C. LE CADRE LÉGISLATIF

Loi sur l'immigration [art. 74(2) (mod. par L.R.C. (1985) (4e suppl.), ch. 28, art. 18), (3) (mod., idem)] (abrogée)

49. (1) Sauf dans les cas mentionnés au paragraphe (1.1), il est sursis à l'exécution d'une mesure de renvoi:

[. . .]

b) en cas d'appel, jusqu'à ce que la section d'appel ait rendu sa décision ou déclaré qu'il y a eu désistement d'appel;

[. . .]

70. (1) Sous réserve des paragraphes (4) et (5), les résidents permanents et les titulaires de permis de retour en cours de validité et conformes aux règlements peuvent faire appel devant la section d'appel d'une mesure de renvoi ou de renvoi conditionnel en invoquant les moyens suivants:

[. . .]

b) le fait que, eu égard aux circonstances particulières de l'espèce, ils ne devraient pas être renvoyés du Canada.

[. . .]

73. (1) Ayant à statuer sur un appel interjeté dans le cadre de l'article 70, la section d'appel peut:

a) soit y faire droit;

b) soit le rejeter;

c) soit, s'il s'agit d'un appel fondé sur les alinéas 70(1)b) ou 70(3)b) et relatif à une mesure de renvoi, ordonner de surseoir à l'exécution de celle-ci;

[. . .]

74. [. . .]

(2) En cas de sursis d'exécution de la mesure de renvoi ou de renvoi conditionnel, l'appelant est autorisé à entrer ou à demeurer au Canada aux éventuelles conditions fixées par la section d'appel. Celle-ci réexamine le cas en tant que de besoin.

(3) Dans le cas visé au paragraphe (2), la section d'appel peut, à tout moment:

a) modifier les conditions imposées ou en imposer de nouvelles;

b) annuler son ordre de surseoir à l'exécution de la mesure, et parallèlement:

(i) soit rejeter l'appel et ordonner l'exécution dès que les circonstances le permettent,

(ii) soit procéder conformément au paragraphe (1).
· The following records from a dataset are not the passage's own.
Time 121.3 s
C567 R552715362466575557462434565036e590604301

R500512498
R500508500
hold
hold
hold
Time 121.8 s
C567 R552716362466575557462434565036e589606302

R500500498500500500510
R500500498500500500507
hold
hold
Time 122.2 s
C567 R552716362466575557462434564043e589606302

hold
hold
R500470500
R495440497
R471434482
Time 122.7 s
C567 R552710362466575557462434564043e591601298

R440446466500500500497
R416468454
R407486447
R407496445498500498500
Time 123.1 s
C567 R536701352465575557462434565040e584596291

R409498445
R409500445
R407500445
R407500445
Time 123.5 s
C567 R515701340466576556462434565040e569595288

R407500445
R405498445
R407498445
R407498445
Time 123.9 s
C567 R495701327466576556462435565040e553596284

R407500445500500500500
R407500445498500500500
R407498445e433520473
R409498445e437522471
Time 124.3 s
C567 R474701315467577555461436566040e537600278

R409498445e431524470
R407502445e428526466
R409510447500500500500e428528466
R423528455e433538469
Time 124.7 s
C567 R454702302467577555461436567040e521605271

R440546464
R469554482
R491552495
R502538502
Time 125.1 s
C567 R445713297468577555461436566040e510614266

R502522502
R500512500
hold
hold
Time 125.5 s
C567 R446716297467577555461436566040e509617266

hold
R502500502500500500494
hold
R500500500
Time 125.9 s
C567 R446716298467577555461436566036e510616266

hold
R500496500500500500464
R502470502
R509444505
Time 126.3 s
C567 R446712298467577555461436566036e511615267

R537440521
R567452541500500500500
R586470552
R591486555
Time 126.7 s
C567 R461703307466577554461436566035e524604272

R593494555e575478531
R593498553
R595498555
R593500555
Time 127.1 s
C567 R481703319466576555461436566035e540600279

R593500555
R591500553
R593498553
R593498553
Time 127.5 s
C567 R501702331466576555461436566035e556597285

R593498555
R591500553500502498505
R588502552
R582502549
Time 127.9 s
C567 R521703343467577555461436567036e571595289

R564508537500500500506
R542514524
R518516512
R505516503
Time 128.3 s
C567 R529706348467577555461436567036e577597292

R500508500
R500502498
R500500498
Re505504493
Loi sur l'immigration et la protection des réfugiés

48. (1) La mesure de renvoi est exécutoire depuis sa prise d'effet dès lors qu'elle ne fait pas l'objet d'un sursis.

[. . .]

49. (1) La mesure de renvoi non susceptible d'appel prend effet immédiatement; celle susceptible d'appel prend effet à l'expiration du délai d'appel, s'il n'est pas formé, ou quand est rendue la décision qui a pour résultat le maintien définitif de la mesure.

[. . .]

50. Il y a sursis de la mesure de renvoi dans les cas suivants:

[. . .]

c) pour la durée prévue par la Section d'appel de l'immigration ou toute autre juridiction compétente;

[. . .]

64. (1) L'appel ne peut être interjeté par le résident permanent ou l'étranger qui est interdit de territoire pour raison de sécurité ou pour atteinte aux droits humains ou internationaux, grande criminalité ou criminalité organisée, ni par dans le cas de l'étranger, son répondant.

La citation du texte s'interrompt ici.